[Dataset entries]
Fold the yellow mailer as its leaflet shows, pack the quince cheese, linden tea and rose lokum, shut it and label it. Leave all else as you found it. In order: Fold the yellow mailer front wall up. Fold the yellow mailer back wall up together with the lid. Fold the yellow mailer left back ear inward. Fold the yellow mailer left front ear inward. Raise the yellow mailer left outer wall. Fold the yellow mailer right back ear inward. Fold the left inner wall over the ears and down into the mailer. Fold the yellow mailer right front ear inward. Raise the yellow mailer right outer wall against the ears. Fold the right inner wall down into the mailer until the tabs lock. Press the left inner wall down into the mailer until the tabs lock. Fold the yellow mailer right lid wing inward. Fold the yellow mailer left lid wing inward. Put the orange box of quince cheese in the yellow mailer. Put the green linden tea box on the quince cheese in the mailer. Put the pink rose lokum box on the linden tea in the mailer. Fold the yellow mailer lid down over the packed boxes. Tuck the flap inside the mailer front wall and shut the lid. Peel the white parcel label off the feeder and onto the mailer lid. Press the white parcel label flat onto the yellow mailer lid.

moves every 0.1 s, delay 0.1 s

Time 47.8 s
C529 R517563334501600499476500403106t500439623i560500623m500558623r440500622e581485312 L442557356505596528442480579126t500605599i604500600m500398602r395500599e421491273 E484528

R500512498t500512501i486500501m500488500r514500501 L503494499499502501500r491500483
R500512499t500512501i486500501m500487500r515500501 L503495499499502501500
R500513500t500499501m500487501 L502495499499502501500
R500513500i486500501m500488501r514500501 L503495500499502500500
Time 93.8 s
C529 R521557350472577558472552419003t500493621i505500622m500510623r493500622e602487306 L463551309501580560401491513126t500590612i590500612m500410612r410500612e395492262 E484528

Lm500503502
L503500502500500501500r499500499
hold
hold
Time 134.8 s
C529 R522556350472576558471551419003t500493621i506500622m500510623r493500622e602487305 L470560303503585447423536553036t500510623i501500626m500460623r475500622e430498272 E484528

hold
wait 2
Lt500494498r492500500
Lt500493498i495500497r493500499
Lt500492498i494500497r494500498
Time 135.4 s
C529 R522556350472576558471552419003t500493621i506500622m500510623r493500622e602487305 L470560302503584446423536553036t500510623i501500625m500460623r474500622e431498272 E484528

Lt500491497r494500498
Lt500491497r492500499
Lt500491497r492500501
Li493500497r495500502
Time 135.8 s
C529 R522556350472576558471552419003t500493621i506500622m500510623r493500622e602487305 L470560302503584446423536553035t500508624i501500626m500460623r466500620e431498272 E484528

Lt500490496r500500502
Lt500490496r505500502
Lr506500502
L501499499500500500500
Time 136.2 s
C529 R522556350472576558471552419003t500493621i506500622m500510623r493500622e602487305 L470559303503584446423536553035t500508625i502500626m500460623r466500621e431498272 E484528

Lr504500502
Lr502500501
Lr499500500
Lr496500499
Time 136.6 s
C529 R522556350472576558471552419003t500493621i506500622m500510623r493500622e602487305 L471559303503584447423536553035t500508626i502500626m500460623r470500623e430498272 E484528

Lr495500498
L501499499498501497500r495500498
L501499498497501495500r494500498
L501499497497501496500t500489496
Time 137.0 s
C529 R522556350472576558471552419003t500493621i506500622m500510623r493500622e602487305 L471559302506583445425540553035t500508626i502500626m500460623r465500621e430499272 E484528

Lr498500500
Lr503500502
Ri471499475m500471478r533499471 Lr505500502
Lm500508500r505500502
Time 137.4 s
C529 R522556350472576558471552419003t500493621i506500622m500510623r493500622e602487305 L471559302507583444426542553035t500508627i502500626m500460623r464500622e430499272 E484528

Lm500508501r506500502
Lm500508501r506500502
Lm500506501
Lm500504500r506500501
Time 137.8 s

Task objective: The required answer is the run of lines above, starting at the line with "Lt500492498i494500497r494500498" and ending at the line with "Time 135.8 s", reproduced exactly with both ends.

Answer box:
Lt500492498i494500497r494500498
Time 135.4 s
C529 R522556350472576558471552419003t500493621i506500622m500510623r493500622e602487305 L470560302503584446423536553036t500510623i501500625m500460623r474500622e431498272 E484528

Lt500491497r494500498
Lt500491497r492500499
Lt500491497r492500501
Li493500497r495500502
Time 135.8 s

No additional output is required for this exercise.